Clemons’ effort stands out from the others - a commercially focused produce seller and a flower seller - with its demographic focus and educational aspect, Bishop posited. That’s a good thing, given the way home gardening is taking on increased prominence with the ongoing COVID-19 pandemic.

“I think they’re in the right direction of taking a lot of stuff that they learn back to their communities where they live in,” he said. “I think it’s a great thing they were able to get their feet in the ground before a lot of this took place so they kind of have a jumpstart on how to do things.”

Of course, FarmaSis’ overarching goals would be prescient in Columbia regardless of coronavirus, as several areas with predominantly minority populations are what many would call food deserts, as they continue to struggle with access to fresh and healthy food.

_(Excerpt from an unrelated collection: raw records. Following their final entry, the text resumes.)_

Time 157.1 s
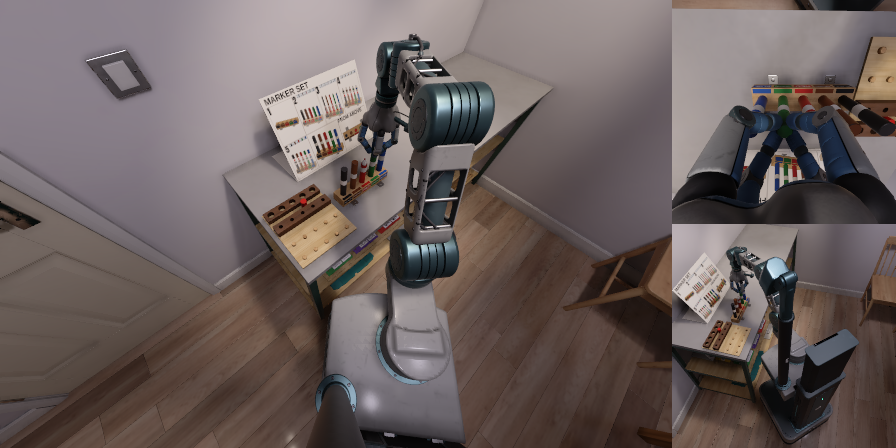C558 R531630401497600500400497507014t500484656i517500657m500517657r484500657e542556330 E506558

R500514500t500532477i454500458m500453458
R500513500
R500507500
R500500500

And after a year on its plot, the group has been able to directly address this. Clemons is involved with the Rare Variety Vegan Cafe, which converted a portion of its space into a produce market during the pandemic, and has sold some of its goods there. The cafe sits on North Main Street, a food desert close to downtown Columbia.

And while it’s a fantasy to imagine enough people getting access to a half-acre plot or farm inheritance to truly solve these food access issues, Clemons and other members said that home gardening is still an effective tool to combat this difficulty on an individual level.

“It has an economic effect, a health effect,” Clemons said. “Growing changes the game.”